On the fragmentation of filaments in a molecular cloud simulation

TL;DR

This study uses numerical simulations to analyze the early evolution and fragmentation of filaments in molecular clouds, revealing that their line masses increase before reaching critical stability and highlighting the influence of surrounding cloud dynamics.

Contribution

It provides a comprehensive analysis of filament evolution in self-consistently formed molecular clouds, challenging simple analytical models and emphasizing the importance of simulation-based approaches.

Findings

Filaments' line masses increase after self-gravity onset.

Fragments appear when line masses are below the critical value.

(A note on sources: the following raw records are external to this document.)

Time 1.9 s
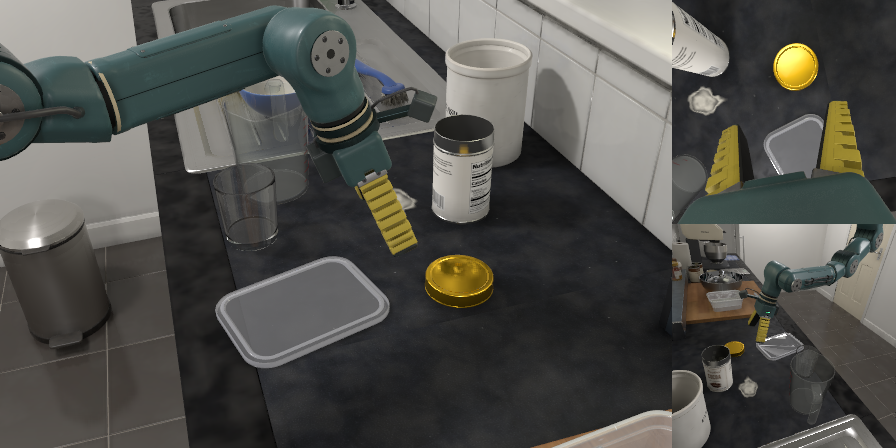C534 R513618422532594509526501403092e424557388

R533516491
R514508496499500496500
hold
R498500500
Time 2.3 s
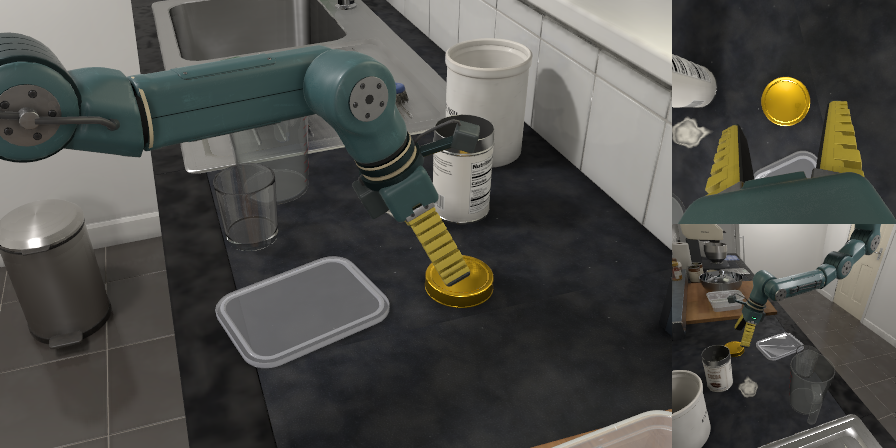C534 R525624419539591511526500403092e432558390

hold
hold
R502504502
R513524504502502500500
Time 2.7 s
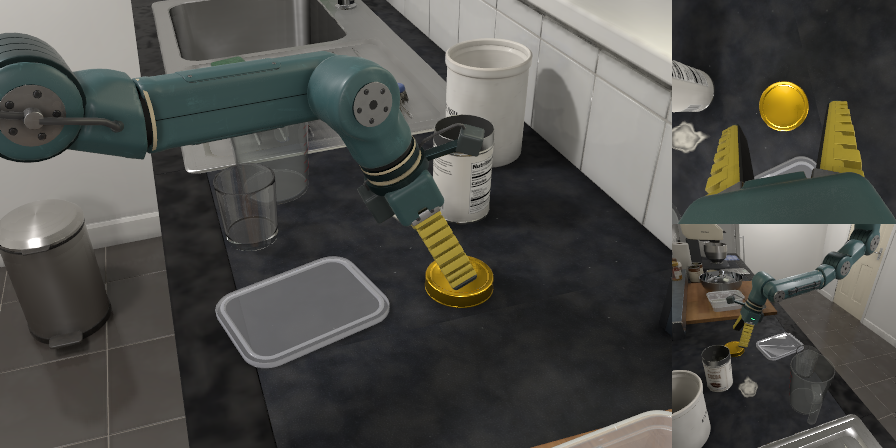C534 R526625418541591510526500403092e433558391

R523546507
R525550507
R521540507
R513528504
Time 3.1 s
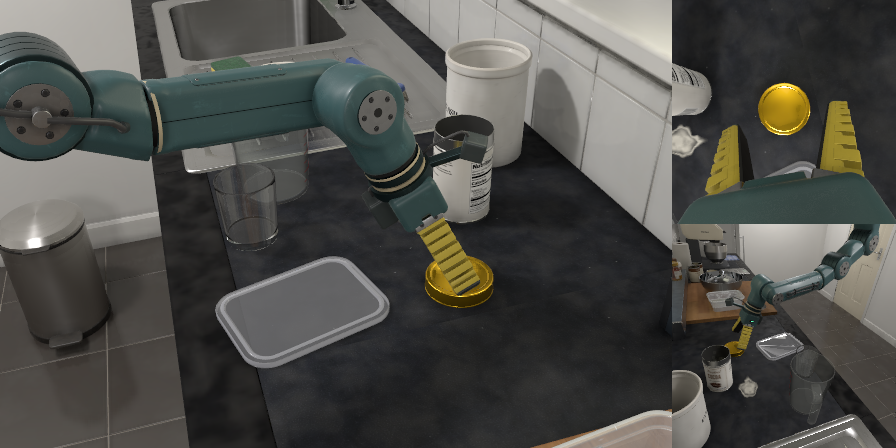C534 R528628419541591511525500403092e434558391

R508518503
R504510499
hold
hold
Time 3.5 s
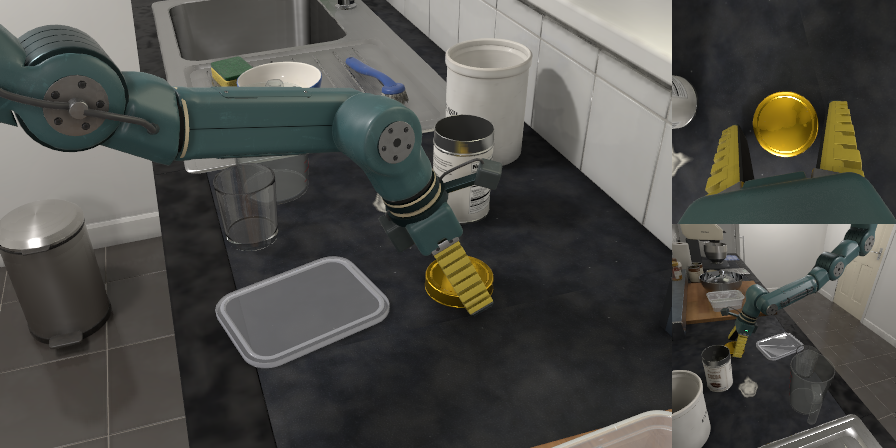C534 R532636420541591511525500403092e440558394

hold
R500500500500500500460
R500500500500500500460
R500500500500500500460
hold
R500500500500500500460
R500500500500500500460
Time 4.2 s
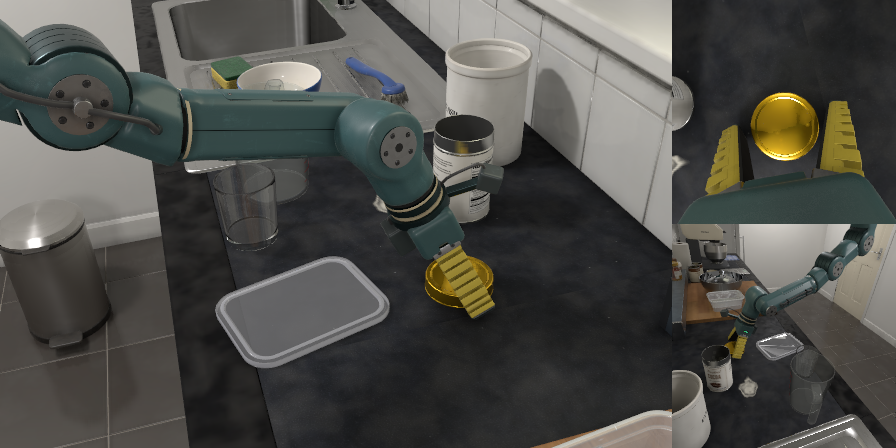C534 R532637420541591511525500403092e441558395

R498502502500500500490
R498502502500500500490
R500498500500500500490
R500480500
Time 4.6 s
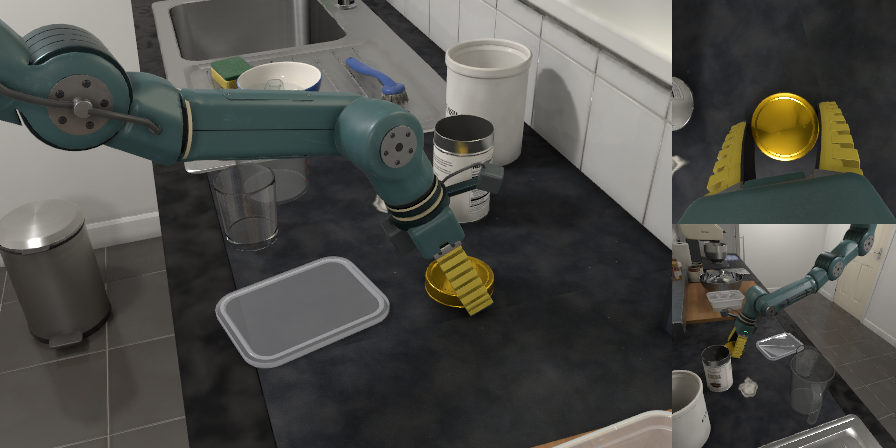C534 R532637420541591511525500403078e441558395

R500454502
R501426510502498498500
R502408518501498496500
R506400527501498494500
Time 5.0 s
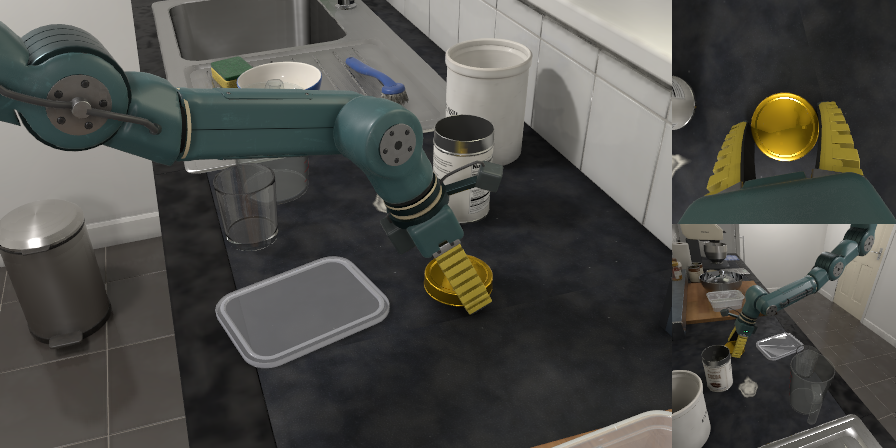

Column density maps may underestimate filament line masses.

Abstract

The fragmentation of filaments in molecular clouds has attracted a lot of attention as there seems to be a relation between the evolution of filaments and star formation. The study of the fragmentation process has been motivated by simple analytical models. However, only a few comprehensive studies have analysed the evolution of filaments using numerical simulations where the filaments form self-consistently as part of molecular clouds. We address the early evolution of pc-scale filaments that form within individual clouds. We focus on three questions: How do the line masses of filaments evolve? How and when do the filaments fragment? How does the fragmentation relate to the line masses of the filaments? We examine three simulated molecular clouds formed in kpc-scale numerical simulations performed with the FLASH code. We compare the properties of the identified filaments with the predictions of analytic filament stability models. The line masses and mass fraction enclosed in the identified filaments increase continuously after the onset of self-gravity. The first fragments appear early when the line masses lie well below the critical line mass of Ostriker's hydrostatic equilibrium solution. The average line masses of filaments identified in 3D density cubes increases far more quickly than those identified in 2D column density maps. Our results suggest that hydrostatic or dynamic compression from the surrounding cloud has a significant impact on the early dynamical evolution of filaments. A simple model of an isolated, isothermal cylinder may not provide a good approach for fragmentation analysis. Caution must be exercised in interpreting distributions of properties of filaments identified in column density maps, especially in the case of low-mass filaments. Comparing or combining results from studies that use different filament finding techniques is strongly discouraged.